Firefighting is physical, stressful and tough.
Through all of it, South Metro Fire Rescue Assistant Chief of Operations Troy Jackson keeps the mood light. He’s seen a lot of fires in his nearly 30 years career with SMFR.
“We're doing everything we can do to get our people to go home safely,” he said.
He knows the honor behind wearing dirty gear.
“We wore that as a badge of courage,” Jackson said.
Their new protocol is straightforward, including washing off right after a fire, change out of dirty gear right away to stop carcinogens from the smoke and exhaust from their trucks form settling into their skin.
“The most important change we are seeing today is awareness,” Jackson said.
It’s a training to reverse a difficult pattern. Fifteen South Metro firefighters are currently battling cancer, matching the national trend.
“Anytime you learn, you wish you learned that lesson earlier in life. We're maturing as a fire service,”Jackson said.
It's a lesson he wishes he’d learned years ago for the sake of his co-workers and for himself.
“Having cancer gives you patience,” he said, waiting for a CAT scan at UCHealth.
For a man who’s made a career out of beating the clock, the chief now starts his week sitting, waiting and joking.
He was diagnosed with adenoid cystic carcinoma five years ago when doctors found the first tumor in his trachea. He’s endured chemo, radiation, surgeries and a whole lot of needles.
“The doctors know I will die from this cancer. What that timeline looks like for me is a little hard to say. We hope that I get lucky that it will be further out into the future. Most likely I won't live past another 10 to 15 years,” he said.
The chief said it’s obvious his cancer is from firefighting because it’s so rare and started in his airways.
“If I could go back and do it all over, I wish we knew the impact carcinogen would have on us during our career.
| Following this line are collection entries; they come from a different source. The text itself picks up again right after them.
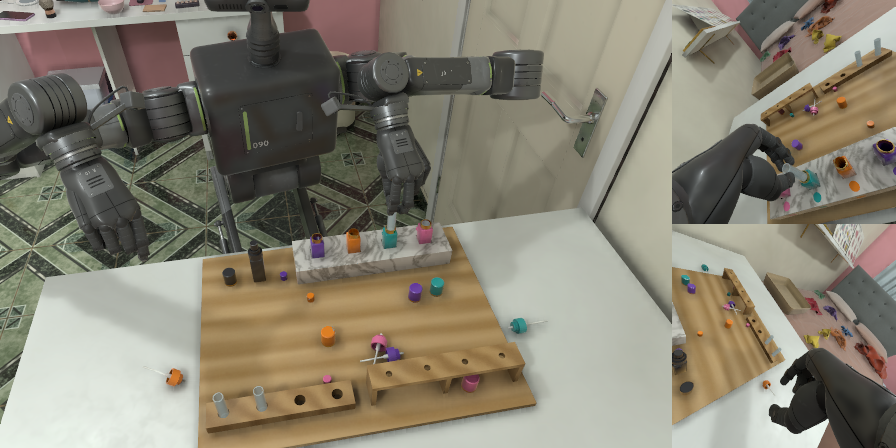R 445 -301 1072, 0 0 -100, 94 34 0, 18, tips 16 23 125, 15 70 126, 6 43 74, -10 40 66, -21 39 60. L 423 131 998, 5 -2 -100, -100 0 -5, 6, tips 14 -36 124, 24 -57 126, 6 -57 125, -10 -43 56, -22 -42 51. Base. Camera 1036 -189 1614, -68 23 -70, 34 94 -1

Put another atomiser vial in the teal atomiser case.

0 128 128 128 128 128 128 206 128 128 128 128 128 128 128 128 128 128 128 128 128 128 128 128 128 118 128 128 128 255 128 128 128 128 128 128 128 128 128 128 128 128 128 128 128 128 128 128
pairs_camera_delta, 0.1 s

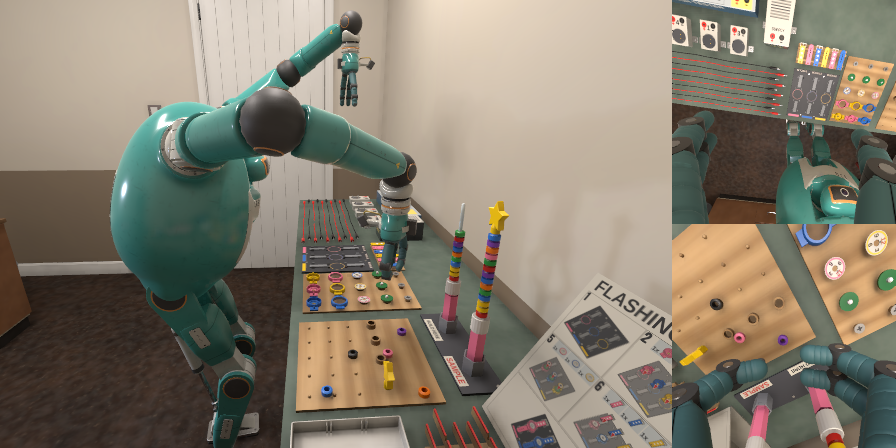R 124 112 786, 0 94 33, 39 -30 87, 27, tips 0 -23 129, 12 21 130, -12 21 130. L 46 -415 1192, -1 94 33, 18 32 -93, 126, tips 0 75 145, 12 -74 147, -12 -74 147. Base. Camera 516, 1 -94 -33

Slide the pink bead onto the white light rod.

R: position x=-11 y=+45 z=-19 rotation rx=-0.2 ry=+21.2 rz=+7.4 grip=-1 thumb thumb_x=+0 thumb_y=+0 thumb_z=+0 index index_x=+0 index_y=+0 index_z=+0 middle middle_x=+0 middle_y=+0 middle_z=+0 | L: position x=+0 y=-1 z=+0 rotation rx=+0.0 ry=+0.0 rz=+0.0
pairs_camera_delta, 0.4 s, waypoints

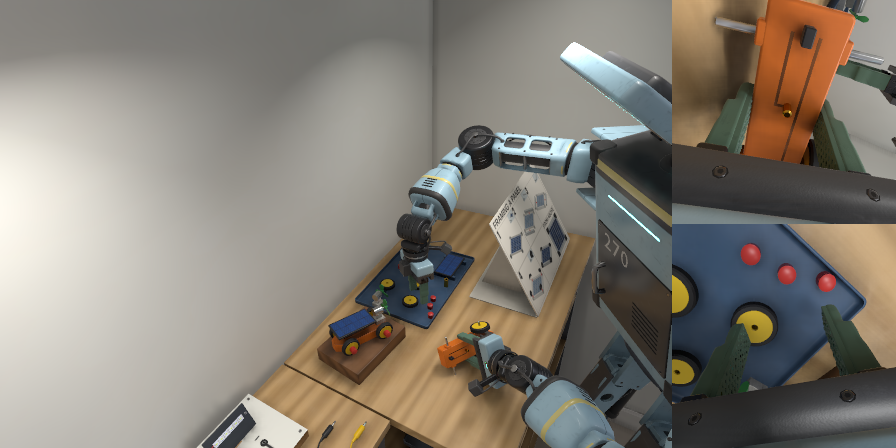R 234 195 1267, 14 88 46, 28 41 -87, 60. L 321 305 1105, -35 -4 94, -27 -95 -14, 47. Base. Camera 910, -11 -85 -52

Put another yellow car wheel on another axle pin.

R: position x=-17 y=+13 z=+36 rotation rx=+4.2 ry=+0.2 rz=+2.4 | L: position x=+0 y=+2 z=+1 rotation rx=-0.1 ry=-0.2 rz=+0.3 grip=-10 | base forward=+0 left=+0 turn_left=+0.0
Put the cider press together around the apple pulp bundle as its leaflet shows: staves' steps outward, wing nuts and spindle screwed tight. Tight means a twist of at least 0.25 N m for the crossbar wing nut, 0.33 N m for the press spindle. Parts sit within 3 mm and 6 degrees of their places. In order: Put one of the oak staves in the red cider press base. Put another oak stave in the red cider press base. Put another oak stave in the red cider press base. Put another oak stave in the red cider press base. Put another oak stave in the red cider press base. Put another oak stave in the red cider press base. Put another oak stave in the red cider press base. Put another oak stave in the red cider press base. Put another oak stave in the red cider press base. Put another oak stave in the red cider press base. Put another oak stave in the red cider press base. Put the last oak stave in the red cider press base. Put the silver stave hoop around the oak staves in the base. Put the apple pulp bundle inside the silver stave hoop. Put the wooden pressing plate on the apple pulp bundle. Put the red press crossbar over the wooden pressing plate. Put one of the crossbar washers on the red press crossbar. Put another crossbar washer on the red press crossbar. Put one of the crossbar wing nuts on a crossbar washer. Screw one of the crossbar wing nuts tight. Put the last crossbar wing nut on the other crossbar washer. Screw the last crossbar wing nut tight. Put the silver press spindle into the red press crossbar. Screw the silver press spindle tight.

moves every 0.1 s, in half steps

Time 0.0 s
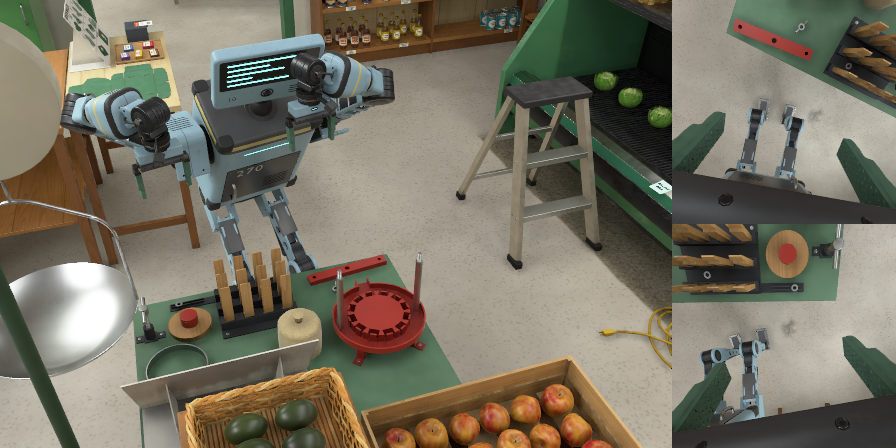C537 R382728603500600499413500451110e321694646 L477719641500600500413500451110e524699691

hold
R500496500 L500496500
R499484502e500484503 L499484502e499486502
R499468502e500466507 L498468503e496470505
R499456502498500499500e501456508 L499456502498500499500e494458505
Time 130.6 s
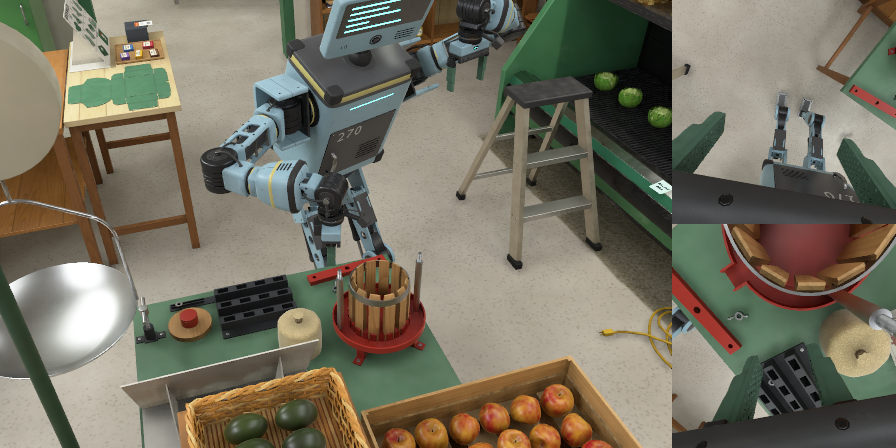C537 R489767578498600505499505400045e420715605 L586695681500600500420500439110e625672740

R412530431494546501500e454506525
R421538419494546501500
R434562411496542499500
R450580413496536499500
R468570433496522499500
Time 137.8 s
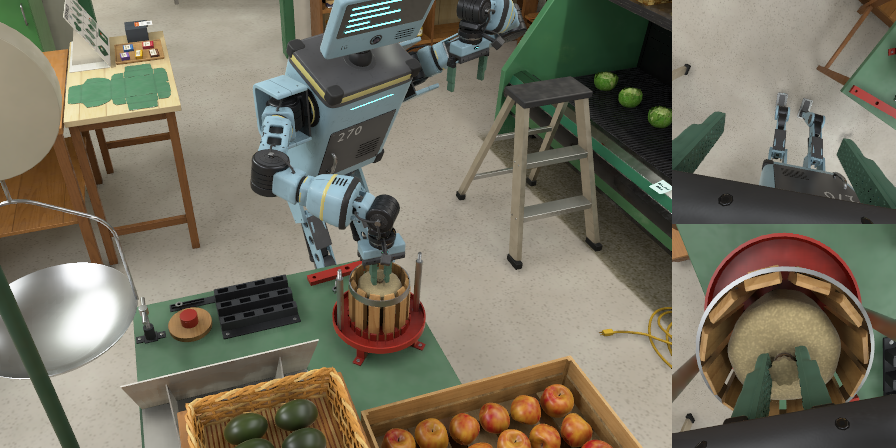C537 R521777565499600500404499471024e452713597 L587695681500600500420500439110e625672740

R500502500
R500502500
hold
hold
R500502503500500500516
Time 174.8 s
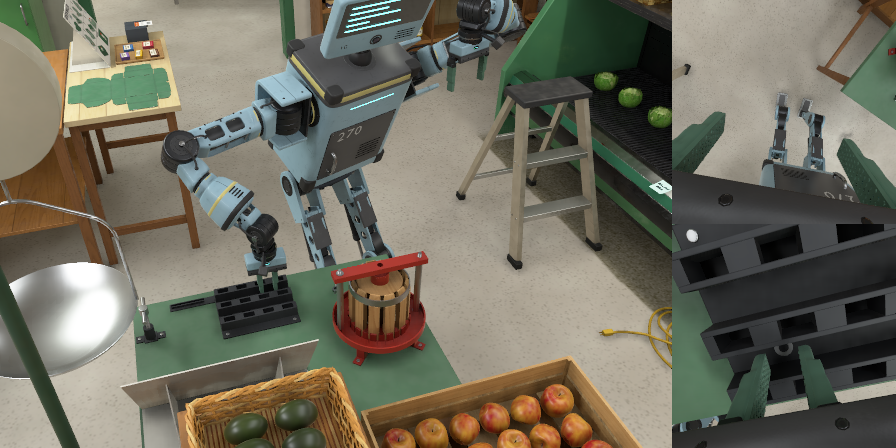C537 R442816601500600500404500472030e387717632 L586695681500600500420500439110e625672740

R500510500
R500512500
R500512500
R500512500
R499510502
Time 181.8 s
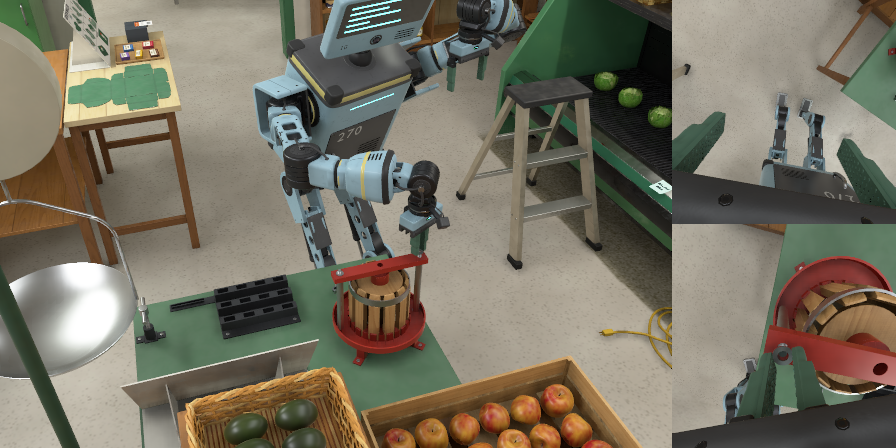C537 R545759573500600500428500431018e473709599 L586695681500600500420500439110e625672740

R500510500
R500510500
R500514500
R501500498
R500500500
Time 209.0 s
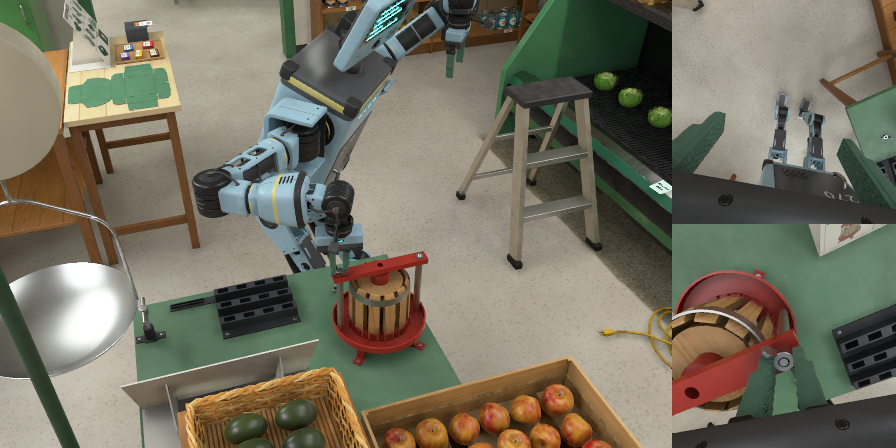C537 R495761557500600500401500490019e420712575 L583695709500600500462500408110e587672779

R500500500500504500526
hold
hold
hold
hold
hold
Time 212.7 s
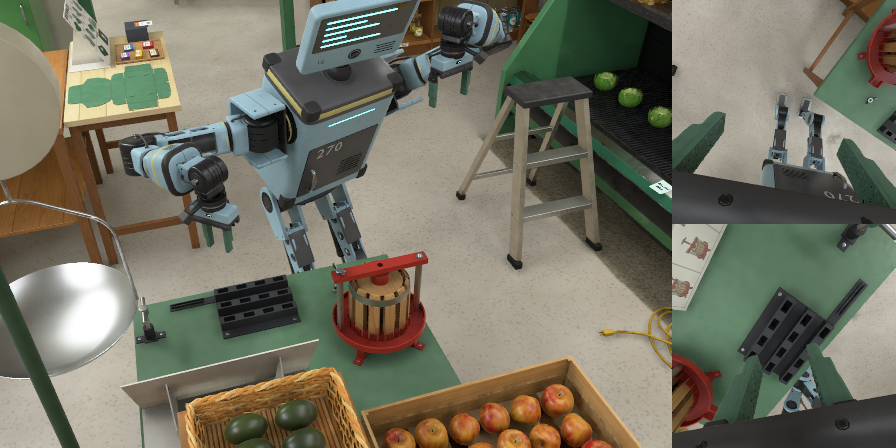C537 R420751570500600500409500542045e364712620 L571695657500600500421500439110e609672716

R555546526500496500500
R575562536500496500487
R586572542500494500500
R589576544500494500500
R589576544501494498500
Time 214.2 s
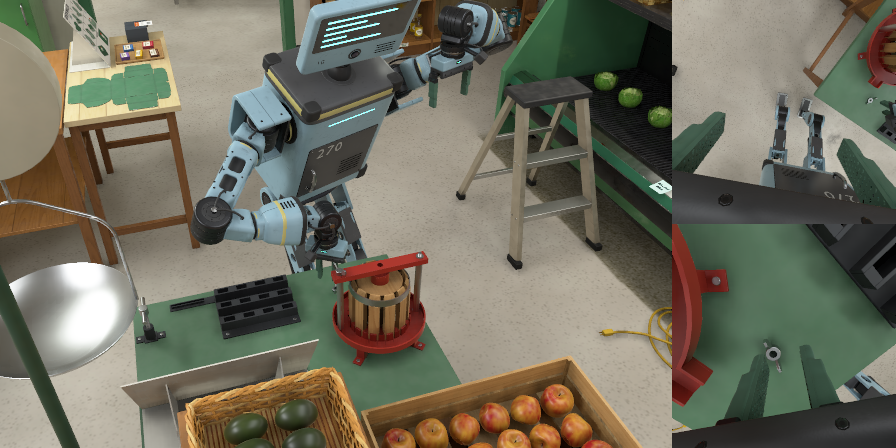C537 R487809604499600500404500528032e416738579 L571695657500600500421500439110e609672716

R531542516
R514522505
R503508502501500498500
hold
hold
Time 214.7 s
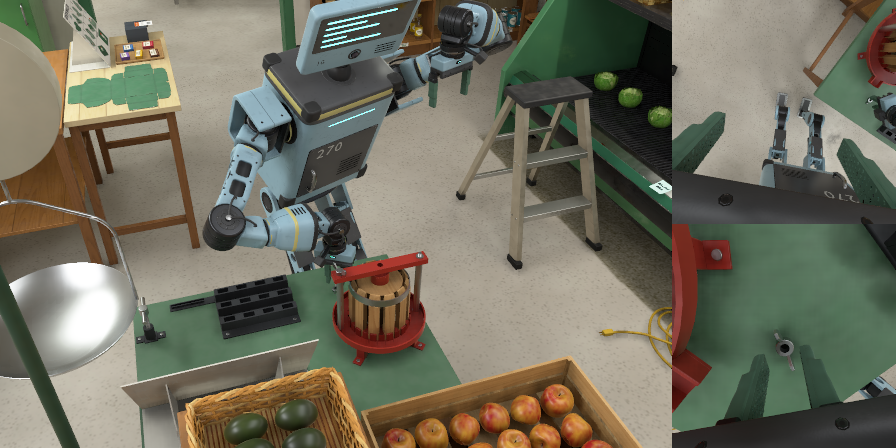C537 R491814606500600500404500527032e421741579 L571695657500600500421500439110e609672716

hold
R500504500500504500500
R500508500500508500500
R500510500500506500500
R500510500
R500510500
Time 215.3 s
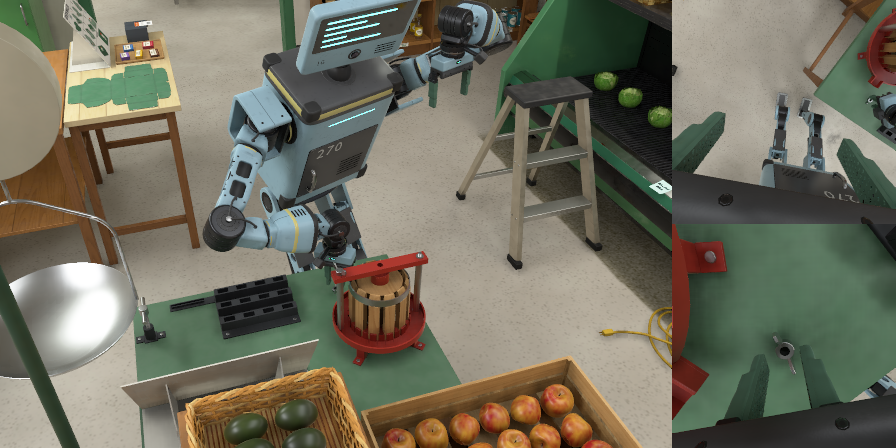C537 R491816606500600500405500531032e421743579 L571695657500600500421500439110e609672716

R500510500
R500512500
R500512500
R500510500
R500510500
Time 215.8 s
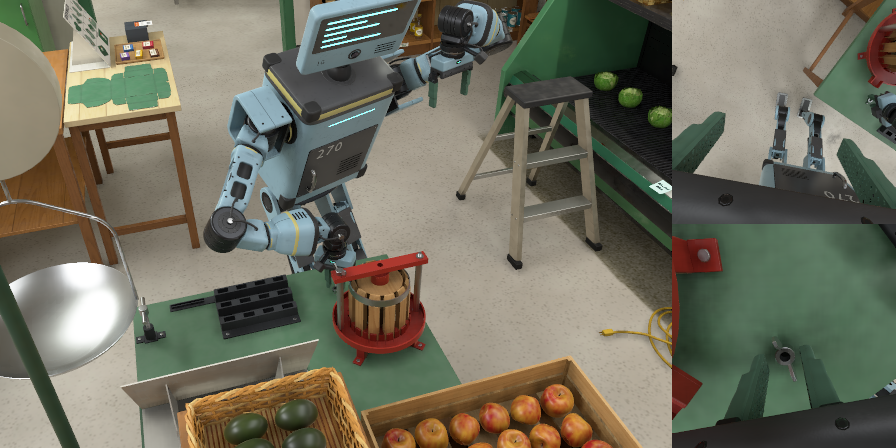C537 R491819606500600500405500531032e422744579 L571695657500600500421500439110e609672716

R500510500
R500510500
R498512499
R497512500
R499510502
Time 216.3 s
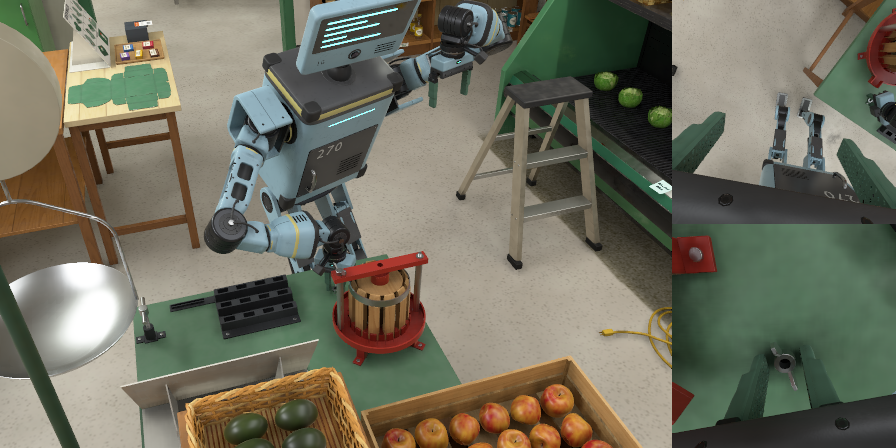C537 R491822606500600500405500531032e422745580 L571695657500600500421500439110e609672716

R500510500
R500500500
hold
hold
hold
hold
I wish that we knew that walking around with dirty filthy gear was not good for us and having it in the station and on the rigs,” Jackson said.
Cancer risks for firefighters weren't well-studied until the last few years.
The National Institute of Occupational Safety and Health recently did two studies and concluded firefighters face a 9 percent increase in cancer diagnoses and a 14 percent increase in cancer-related deaths compared to the general U.S. population.
A battle their families are also facing.
Troy Jackson and his wife Lori are high school sweethearts. They and their kids make it a point to always look forward while only occasionally looking back.
“I probably call the old phone once a month just to hear it,” Lori said.
She does it to hear her husband’s old voice. It was permanently changed when surgeons took out 3 inches of his trachea.
The chief and Lori looked into their future when fellow firefighter Mike Freeman died from brain cancer last year. The chief handed Freeman’s family a flag, knowing one day someone will have to hand one to his.
“You don't know how much longer you have to be with each other,” he said sitting next to his wife.
The chief and his wife are turning the time they have left and what’s been handed them into the chief’s new legacy.
“Everyone wants to live forever. More importantly, while you are here you want to have an impact and I feel like I'm having an impact,” Jackson said.
His new badge of honor is keeping people healthy. A badge of courage he’s happy to bear.
“Even if I only help one person not go through chemo and radiation and live through a cancer diagnosis, I'm ahead of the game,” he said.